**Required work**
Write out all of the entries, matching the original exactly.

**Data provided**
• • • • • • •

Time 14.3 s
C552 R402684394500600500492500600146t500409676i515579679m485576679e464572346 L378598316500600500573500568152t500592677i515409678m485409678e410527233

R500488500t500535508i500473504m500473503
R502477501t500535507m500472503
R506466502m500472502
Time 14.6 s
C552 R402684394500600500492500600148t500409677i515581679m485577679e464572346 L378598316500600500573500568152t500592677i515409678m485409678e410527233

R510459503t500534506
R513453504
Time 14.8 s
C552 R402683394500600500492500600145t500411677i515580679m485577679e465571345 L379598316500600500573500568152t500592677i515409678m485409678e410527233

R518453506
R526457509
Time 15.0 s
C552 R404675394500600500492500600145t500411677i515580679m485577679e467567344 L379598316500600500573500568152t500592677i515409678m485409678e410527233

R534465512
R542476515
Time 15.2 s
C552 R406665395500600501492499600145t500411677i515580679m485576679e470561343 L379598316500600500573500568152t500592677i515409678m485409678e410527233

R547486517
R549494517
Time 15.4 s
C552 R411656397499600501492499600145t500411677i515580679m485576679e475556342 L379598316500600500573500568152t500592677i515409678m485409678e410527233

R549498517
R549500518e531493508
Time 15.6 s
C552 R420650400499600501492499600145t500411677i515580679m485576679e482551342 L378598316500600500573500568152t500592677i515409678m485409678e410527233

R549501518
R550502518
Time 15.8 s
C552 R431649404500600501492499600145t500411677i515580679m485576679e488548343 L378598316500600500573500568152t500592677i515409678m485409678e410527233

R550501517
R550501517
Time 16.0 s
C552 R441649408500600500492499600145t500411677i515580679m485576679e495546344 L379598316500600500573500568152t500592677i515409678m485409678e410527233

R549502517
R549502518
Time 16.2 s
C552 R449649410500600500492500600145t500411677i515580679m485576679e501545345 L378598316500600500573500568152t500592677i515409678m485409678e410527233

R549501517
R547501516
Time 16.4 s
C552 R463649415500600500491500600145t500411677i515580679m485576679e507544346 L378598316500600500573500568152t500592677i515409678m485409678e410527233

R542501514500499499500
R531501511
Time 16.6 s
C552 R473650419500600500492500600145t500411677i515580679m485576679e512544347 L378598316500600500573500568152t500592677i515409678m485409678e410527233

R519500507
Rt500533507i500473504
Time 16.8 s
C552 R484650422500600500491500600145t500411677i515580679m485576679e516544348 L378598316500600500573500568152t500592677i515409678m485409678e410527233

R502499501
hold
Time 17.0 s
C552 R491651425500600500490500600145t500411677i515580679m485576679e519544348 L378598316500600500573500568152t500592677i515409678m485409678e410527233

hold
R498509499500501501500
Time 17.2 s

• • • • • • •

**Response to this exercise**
Time 14.3 s
C552 R402684394500600500492500600146t500409676i515579679m485576679e464572346 L378598316500600500573500568152t500592677i515409678m485409678e410527233

R500488500t500535508i500473504m500473503
R502477501t500535507m500472503
R506466502m500472502
Time 14.6 s
C552 R402684394500600500492500600148t500409677i515581679m485577679e464572346 L378598316500600500573500568152t500592677i515409678m485409678e410527233

R510459503t500534506
R513453504
Time 14.8 s
C552 R402683394500600500492500600145t500411677i515580679m485577679e465571345 L379598316500600500573500568152t500592677i515409678m485409678e410527233

R518453506
R526457509
Time 15.0 s
C552 R404675394500600500492500600145t500411677i515580679m485577679e467567344 L379598316500600500573500568152t500592677i515409678m485409678e410527233

R534465512
R542476515
Time 15.2 s
C552 R406665395500600501492499600145t500411677i515580679m485576679e470561343 L379598316500600500573500568152t500592677i515409678m485409678e410527233

R547486517
R549494517
Time 15.4 s
C552 R411656397499600501492499600145t500411677i515580679m485576679e475556342 L379598316500600500573500568152t500592677i515409678m485409678e410527233

R549498517
R549500518e531493508
Time 15.6 s
C552 R420650400499600501492499600145t500411677i515580679m485576679e482551342 L378598316500600500573500568152t500592677i515409678m485409678e410527233

R549501518
R550502518
Time 15.8 s
C552 R431649404500600501492499600145t500411677i515580679m485576679e488548343 L378598316500600500573500568152t500592677i515409678m485409678e410527233

R550501517
R550501517
Time 16.0 s
C552 R441649408500600500492499600145t500411677i515580679m485576679e495546344 L379598316500600500573500568152t500592677i515409678m485409678e410527233

R549502517
R549502518
Time 16.2 s
C552 R449649410500600500492500600145t500411677i515580679m485576679e501545345 L378598316500600500573500568152t500592677i515409678m485409678e410527233

R549501517
R547501516
Time 16.4 s
C552 R463649415500600500491500600145t500411677i515580679m485576679e507544346 L378598316500600500573500568152t500592677i515409678m485409678e410527233

R542501514500499499500
R531501511
Time 16.6 s
C552 R473650419500600500492500600145t500411677i515580679m485576679e512544347 L378598316500600500573500568152t500592677i515409678m485409678e410527233

R519500507
Rt500533507i500473504
Time 16.8 s
C552 R484650422500600500491500600145t500411677i515580679m485576679e516544348 L378598316500600500573500568152t500592677i515409678m485409678e410527233

R502499501
hold
Time 17.0 s
C552 R491651425500600500490500600145t500411677i515580679m485576679e519544348 L378598316500600500573500568152t500592677i515409678m485409678e410527233

hold
R498509499500501501500
Time 17.2 s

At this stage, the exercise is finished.